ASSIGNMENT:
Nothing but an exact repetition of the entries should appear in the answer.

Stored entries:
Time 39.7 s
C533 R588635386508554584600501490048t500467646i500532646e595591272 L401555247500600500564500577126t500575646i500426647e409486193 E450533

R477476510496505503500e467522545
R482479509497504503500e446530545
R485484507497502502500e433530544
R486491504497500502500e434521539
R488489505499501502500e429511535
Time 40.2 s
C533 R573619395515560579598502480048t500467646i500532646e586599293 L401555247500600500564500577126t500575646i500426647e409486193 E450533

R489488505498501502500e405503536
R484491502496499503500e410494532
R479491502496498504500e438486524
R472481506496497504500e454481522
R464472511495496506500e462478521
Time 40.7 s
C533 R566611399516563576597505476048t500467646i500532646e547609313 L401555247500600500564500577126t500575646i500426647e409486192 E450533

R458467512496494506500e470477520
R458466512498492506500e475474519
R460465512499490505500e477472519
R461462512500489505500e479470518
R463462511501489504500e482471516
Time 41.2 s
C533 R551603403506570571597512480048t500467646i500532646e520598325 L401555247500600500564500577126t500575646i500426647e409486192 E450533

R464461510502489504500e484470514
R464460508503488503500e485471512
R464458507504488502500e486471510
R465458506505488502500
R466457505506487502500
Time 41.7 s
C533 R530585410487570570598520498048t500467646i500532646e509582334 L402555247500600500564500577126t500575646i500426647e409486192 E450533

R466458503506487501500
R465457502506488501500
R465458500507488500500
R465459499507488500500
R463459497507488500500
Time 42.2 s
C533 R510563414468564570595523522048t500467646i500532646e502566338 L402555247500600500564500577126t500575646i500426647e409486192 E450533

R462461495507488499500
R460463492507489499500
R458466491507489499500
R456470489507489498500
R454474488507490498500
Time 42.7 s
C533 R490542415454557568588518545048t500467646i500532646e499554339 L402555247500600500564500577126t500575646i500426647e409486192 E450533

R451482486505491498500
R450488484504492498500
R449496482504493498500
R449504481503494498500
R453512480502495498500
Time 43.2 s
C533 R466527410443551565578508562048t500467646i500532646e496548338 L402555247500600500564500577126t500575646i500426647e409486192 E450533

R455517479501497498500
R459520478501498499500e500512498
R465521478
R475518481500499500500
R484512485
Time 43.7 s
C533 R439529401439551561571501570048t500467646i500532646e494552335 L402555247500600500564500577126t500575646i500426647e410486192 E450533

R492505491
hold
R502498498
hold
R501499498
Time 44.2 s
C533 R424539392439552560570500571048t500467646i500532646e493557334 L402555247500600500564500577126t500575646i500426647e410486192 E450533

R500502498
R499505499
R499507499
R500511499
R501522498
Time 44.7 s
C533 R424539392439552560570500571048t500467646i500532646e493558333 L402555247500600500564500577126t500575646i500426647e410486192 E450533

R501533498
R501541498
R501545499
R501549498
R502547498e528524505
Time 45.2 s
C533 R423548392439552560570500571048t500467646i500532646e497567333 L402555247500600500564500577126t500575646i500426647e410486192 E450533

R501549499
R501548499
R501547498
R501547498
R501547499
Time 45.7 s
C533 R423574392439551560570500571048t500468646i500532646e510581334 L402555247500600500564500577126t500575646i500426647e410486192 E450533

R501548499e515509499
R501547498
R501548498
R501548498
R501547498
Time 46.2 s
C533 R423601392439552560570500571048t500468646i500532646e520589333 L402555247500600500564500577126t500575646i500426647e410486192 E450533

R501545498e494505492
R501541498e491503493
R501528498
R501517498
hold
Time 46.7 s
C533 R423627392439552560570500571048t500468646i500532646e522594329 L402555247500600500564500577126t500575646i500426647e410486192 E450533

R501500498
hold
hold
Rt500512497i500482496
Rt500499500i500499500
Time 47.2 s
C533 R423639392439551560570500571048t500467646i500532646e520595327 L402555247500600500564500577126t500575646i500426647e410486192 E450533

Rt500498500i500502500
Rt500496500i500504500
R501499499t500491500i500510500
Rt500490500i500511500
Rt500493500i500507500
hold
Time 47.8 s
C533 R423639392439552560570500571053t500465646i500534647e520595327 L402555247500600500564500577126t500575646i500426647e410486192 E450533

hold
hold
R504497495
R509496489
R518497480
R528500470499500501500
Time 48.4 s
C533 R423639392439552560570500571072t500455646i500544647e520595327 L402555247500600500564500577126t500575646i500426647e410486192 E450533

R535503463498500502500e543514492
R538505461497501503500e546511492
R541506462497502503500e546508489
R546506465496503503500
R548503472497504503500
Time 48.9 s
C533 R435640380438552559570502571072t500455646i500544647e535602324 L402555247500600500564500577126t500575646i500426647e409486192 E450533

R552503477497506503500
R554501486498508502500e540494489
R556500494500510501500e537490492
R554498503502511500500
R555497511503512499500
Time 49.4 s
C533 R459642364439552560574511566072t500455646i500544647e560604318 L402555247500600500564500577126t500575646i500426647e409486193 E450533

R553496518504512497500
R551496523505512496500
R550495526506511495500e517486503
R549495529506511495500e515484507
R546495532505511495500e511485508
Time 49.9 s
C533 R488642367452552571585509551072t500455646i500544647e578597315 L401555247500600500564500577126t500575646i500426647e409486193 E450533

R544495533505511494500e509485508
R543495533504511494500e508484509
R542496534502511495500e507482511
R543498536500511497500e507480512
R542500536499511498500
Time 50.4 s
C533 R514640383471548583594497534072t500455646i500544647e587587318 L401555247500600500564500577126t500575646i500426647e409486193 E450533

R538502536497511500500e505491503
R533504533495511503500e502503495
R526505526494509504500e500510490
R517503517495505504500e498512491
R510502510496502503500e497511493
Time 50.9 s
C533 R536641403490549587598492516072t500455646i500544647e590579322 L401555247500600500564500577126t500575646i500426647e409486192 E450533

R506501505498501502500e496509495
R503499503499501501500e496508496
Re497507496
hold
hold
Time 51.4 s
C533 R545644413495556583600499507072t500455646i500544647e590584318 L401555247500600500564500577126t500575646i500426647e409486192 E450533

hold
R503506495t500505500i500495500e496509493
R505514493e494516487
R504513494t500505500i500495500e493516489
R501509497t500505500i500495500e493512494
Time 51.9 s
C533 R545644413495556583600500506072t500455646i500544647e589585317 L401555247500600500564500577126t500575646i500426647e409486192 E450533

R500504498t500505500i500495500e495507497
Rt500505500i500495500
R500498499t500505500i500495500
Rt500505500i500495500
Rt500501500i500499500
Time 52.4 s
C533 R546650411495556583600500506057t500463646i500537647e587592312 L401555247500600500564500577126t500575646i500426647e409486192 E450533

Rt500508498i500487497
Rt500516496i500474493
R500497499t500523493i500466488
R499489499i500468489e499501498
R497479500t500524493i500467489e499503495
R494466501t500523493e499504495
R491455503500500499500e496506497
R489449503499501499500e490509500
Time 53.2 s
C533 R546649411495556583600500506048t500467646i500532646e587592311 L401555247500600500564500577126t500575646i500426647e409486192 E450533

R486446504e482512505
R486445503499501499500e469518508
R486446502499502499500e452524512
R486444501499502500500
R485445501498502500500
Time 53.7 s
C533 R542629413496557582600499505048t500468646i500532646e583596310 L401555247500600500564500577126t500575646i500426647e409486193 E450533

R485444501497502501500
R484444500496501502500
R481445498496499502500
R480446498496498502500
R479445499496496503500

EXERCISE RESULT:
Time 39.7 s
C533 R588635386508554584600501490048t500467646i500532646e595591272 L401555247500600500564500577126t500575646i500426647e409486193 E450533

R477476510496505503500e467522545
R482479509497504503500e446530545
R485484507497502502500e433530544
R486491504497500502500e434521539
R488489505499501502500e429511535
Time 40.2 s
C533 R573619395515560579598502480048t500467646i500532646e586599293 L401555247500600500564500577126t500575646i500426647e409486193 E450533

R489488505498501502500e405503536
R484491502496499503500e410494532
R479491502496498504500e438486524
R472481506496497504500e454481522
R464472511495496506500e462478521
Time 40.7 s
C533 R566611399516563576597505476048t500467646i500532646e547609313 L401555247500600500564500577126t500575646i500426647e409486192 E450533

R458467512496494506500e470477520
R458466512498492506500e475474519
R460465512499490505500e477472519
R461462512500489505500e479470518
R463462511501489504500e482471516
Time 41.2 s
C533 R551603403506570571597512480048t500467646i500532646e520598325 L401555247500600500564500577126t500575646i500426647e409486192 E450533

R464461510502489504500e484470514
R464460508503488503500e485471512
R464458507504488502500e486471510
R465458506505488502500
R466457505506487502500
Time 41.7 s
C533 R530585410487570570598520498048t500467646i500532646e509582334 L402555247500600500564500577126t500575646i500426647e409486192 E450533

R466458503506487501500
R465457502506488501500
R465458500507488500500
R465459499507488500500
R463459497507488500500
Time 42.2 s
C533 R510563414468564570595523522048t500467646i500532646e502566338 L402555247500600500564500577126t500575646i500426647e409486192 E450533

R462461495507488499500
R460463492507489499500
R458466491507489499500
R456470489507489498500
R454474488507490498500
Time 42.7 s
C533 R490542415454557568588518545048t500467646i500532646e499554339 L402555247500600500564500577126t500575646i500426647e409486192 E450533

R451482486505491498500
R450488484504492498500
R449496482504493498500
R449504481503494498500
R453512480502495498500
Time 43.2 s
C533 R466527410443551565578508562048t500467646i500532646e496548338 L402555247500600500564500577126t500575646i500426647e409486192 E450533

R455517479501497498500
R459520478501498499500e500512498
R465521478
R475518481500499500500
R484512485
Time 43.7 s
C533 R439529401439551561571501570048t500467646i500532646e494552335 L402555247500600500564500577126t500575646i500426647e410486192 E450533

R492505491
hold
R502498498
hold
R501499498
Time 44.2 s
C533 R424539392439552560570500571048t500467646i500532646e493557334 L402555247500600500564500577126t500575646i500426647e410486192 E450533

R500502498
R499505499
R499507499
R500511499
R501522498
Time 44.7 s
C533 R424539392439552560570500571048t500467646i500532646e493558333 L402555247500600500564500577126t500575646i500426647e410486192 E450533

R501533498
R501541498
R501545499
R501549498
R502547498e528524505
Time 45.2 s
C533 R423548392439552560570500571048t500467646i500532646e497567333 L402555247500600500564500577126t500575646i500426647e410486192 E450533

R501549499
R501548499
R501547498
R501547498
R501547499
Time 45.7 s
C533 R423574392439551560570500571048t500468646i500532646e510581334 L402555247500600500564500577126t500575646i500426647e410486192 E450533

R501548499e515509499
R501547498
R501548498
R501548498
R501547498
Time 46.2 s
C533 R423601392439552560570500571048t500468646i500532646e520589333 L402555247500600500564500577126t500575646i500426647e410486192 E450533

R501545498e494505492
R501541498e491503493
R501528498
R501517498
hold
Time 46.7 s
C533 R423627392439552560570500571048t500468646i500532646e522594329 L402555247500600500564500577126t500575646i500426647e410486192 E450533

R501500498
hold
hold
Rt500512497i500482496
Rt500499500i500499500
Time 47.2 s
C533 R423639392439551560570500571048t500467646i500532646e520595327 L402555247500600500564500577126t500575646i500426647e410486192 E450533

Rt500498500i500502500
Rt500496500i500504500
R501499499t500491500i500510500
Rt500490500i500511500
Rt500493500i500507500
hold
Time 47.8 s
C533 R423639392439552560570500571053t500465646i500534647e520595327 L402555247500600500564500577126t500575646i500426647e410486192 E450533

hold
hold
R504497495
R509496489
R518497480
R528500470499500501500
Time 48.4 s
C533 R423639392439552560570500571072t500455646i500544647e520595327 L402555247500600500564500577126t500575646i500426647e410486192 E450533

R535503463498500502500e543514492
R538505461497501503500e546511492
R541506462497502503500e546508489
R546506465496503503500
R548503472497504503500
Time 48.9 s
C533 R435640380438552559570502571072t500455646i500544647e535602324 L402555247500600500564500577126t500575646i500426647e409486192 E450533

R552503477497506503500
R554501486498508502500e540494489
R556500494500510501500e537490492
R554498503502511500500
R555497511503512499500
Time 49.4 s
C533 R459642364439552560574511566072t500455646i500544647e560604318 L402555247500600500564500577126t500575646i500426647e409486193 E450533

R553496518504512497500
R551496523505512496500
R550495526506511495500e517486503
R549495529506511495500e515484507
R546495532505511495500e511485508
Time 49.9 s
C533 R488642367452552571585509551072t500455646i500544647e578597315 L401555247500600500564500577126t500575646i500426647e409486193 E450533

R544495533505511494500e509485508
R543495533504511494500e508484509
R542496534502511495500e507482511
R543498536500511497500e507480512
R542500536499511498500
Time 50.4 s
C533 R514640383471548583594497534072t500455646i500544647e587587318 L401555247500600500564500577126t500575646i500426647e409486193 E450533

R538502536497511500500e505491503
R533504533495511503500e502503495
R526505526494509504500e500510490
R517503517495505504500e498512491
R510502510496502503500e497511493
Time 50.9 s
C533 R536641403490549587598492516072t500455646i500544647e590579322 L401555247500600500564500577126t500575646i500426647e409486192 E450533

R506501505498501502500e496509495
R503499503499501501500e496508496
Re497507496
hold
hold
Time 51.4 s
C533 R545644413495556583600499507072t500455646i500544647e590584318 L401555247500600500564500577126t500575646i500426647e409486192 E450533

hold
R503506495t500505500i500495500e496509493
R505514493e494516487
R504513494t500505500i500495500e493516489
R501509497t500505500i500495500e493512494
Time 51.9 s
C533 R545644413495556583600500506072t500455646i500544647e589585317 L401555247500600500564500577126t500575646i500426647e409486192 E450533

R500504498t500505500i500495500e495507497
Rt500505500i500495500
R500498499t500505500i500495500
Rt500505500i500495500
Rt500501500i500499500
Time 52.4 s
C533 R546650411495556583600500506057t500463646i500537647e587592312 L401555247500600500564500577126t500575646i500426647e409486192 E450533

Rt500508498i500487497
Rt500516496i500474493
R500497499t500523493i500466488
R499489499i500468489e499501498
R497479500t500524493i500467489e499503495
R494466501t500523493e499504495
R491455503500500499500e496506497
R489449503499501499500e490509500
Time 53.2 s
C533 R546649411495556583600500506048t500467646i500532646e587592311 L401555247500600500564500577126t500575646i500426647e409486192 E450533

R486446504e482512505
R486445503499501499500e469518508
R486446502499502499500e452524512
R486444501499502500500
R485445501498502500500
Time 53.7 s
C533 R542629413496557582600499505048t500468646i500532646e583596310 L401555247500600500564500577126t500575646i500426647e409486193 E450533

R485444501497502501500
R484444500496501502500
R481445498496499502500
R480446498496498502500
R479445499496496503500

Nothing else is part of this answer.